Regarding claim 1, Horley teaches a system for executing a software program, the system comprising a plurality of processing units and at least one hardware processor (Fig 1, [0062], processor) configured to:
select a set of blocks from at least one set of blocks, each set comprising a calling block and a target block of a plurality of blocks of an intermediate representation of the software program, the set selected according to at least one statistical value, where the at least one statistical value is collected while executing the software program ([0056], [0060], [0081], call stack used to maintain values when transferring between program subroutines via call (entry) and return (exit));
describing at least one value of the software program at an exit of the calling block (out-value) and at least one other value of the software program at an entry to the target block (in-value) ([0037-0038], [0066], generating control transfer information during program execution, [0113], dynamic binary translation of instructions);
generate a calling set of executable instructions using the calling block and the control- transfer information of the selected set of blocks ([0056], [0066], [0081], generating control transfer information and use of call stack to move between program subroutines); and
configure at least one of a calling processing unit of the plurality of processing units and a target processing unit of the plurality of processing units to execute the calling set of executable instructions and the target set of executable instructions, respectively ([0068], [0070], execution of instructions on processor pipeline).
Horley fails to teach generating a target set of executable instructions using the target block and control-transfer information of the selected set of blocks.
Gschwind teaches a system configured to generate a target set of executable instructions using target block and control-transfer information of a selected set of blocks ([0008], [0020], [0028-0030], compiling of instructions with TOC for function calls, branch information included in linked entry or exit point code).

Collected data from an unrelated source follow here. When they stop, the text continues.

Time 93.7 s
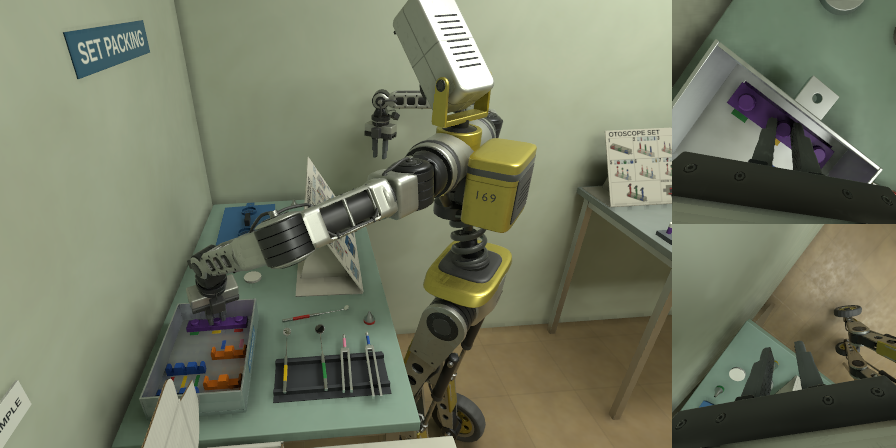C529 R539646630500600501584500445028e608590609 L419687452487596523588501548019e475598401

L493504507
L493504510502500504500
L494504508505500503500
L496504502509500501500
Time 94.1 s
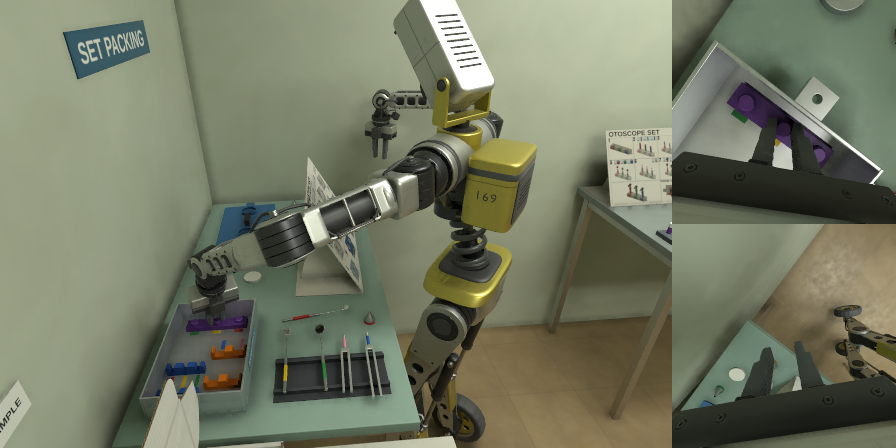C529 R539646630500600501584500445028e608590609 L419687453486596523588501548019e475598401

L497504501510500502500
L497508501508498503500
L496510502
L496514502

It would have been obvious to one of ordinary skill in the art before the effective filing date of the invention to combine the teachings of Horley and Gschwind to utilize in the runtime profiling techniques of Horley in the instruction generation stage of processing. While Horley does not explicitly state that the control transfer and other function call related information may be incorporated at compile time or another instance of instruction generation, such as decoding microoperations from instructions, one of ordinary skill in the art would understand that this is a routine and conventional aspect of the microprocessor art, and therefore utilizing these techniques during compilation and linking, as described by Gschwind, would merely entail a simple substitution of known prior art elements to achieve predictable results, and would have been obvious to one of ordinary skill in the art.

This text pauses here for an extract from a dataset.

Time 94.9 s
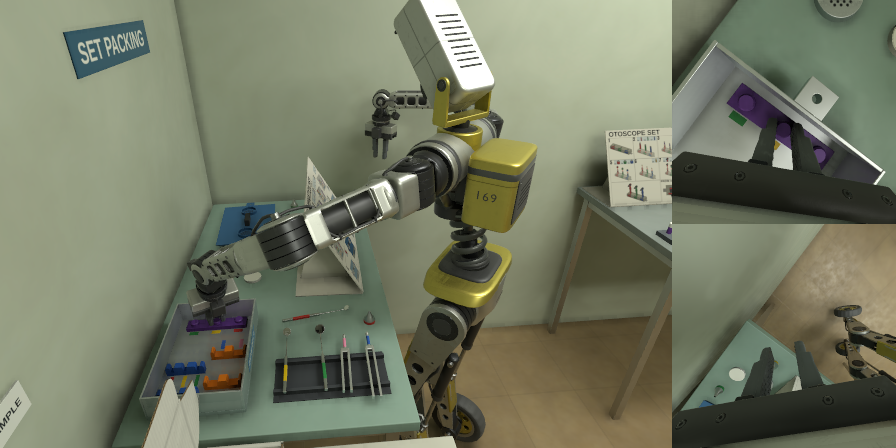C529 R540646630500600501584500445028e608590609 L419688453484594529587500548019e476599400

Regarding claim 2, the combination of Horley and Gschwind teaches the system of claim 1, wherein the at least one hardware processor is further configured to select the set of blocks, generate the target set of executable instructions, generate the calling set of executable instructions, configure the calling processing unit and configure the target processing unit while executing the software program (Horley [0066], profiling during processor operation & Gschwind [0021], [0028-0029], generating stack TOC during runtime).
Regarding claim 3, the combination of Horley and Gschwind teaches the system of claim 1, wherein the at least one hardware processor is further configured to execute the software program in each of at least two iterations, comprising a first iteration and a second iteration; and wherein the at least one hardware processor is additionally further configured to select the set of blocks, generate the target set of executable instructions, generate the calling set of executable instructions, configure the calling processing unit and configure the target processing unit after executing the software program in the first iteration and before executing the software program in the second iteration (Horley [0066-0067], profiling of execution during first iteration, [0093], use of profiled information in subsequent execution of instruction in later iteration).
Regarding claim 4, the combination of Horley and Gschwind teaches the system of claim 1, wherein the calling processing unit has a first computer architecture; wherein the target processing unit has a second computer architecture; and wherein the first computer architecture is different from the second computer architecture (Horley [0113], different hardware architectures).
Regarding claim 5, the combination of Horley and Gschwind teaches the system of claim 1, wherein the calling processing unit executes a first operating system; wherein the target processing unit executes a second operating system; and wherein the first operating system is different from the second operating system (Horley [0113-0114], dynamic translation between host or other operating systems & Gschwind [0003], use of multiple operating systems via binary interface).
Regarding claim 6, the combination of Horley and Gschwind teaches the system of claim 1, wherein at least one of the calling processing unit and the target processing unit does not execute an operating system (Horley [0113], simulated processing environment without separate OS).
Regarding claim 7, the combination of Horley and Gschwind teaches the system of claim 1, wherein executing the calling set of executable instructions by the calling processing unit comprises setting the out-value described by the control-transfer information to an identified value; and wherein the target processing unit retrieves the identified value when accessing the in-value while executing the target set of executable instructions, where the in-value is described by the control-transfer information (Gschwind [0030] & Horley [0056], [0060], [0081], call stack used to maintain values when transferring between program subroutines via call (entry) and return (exit)).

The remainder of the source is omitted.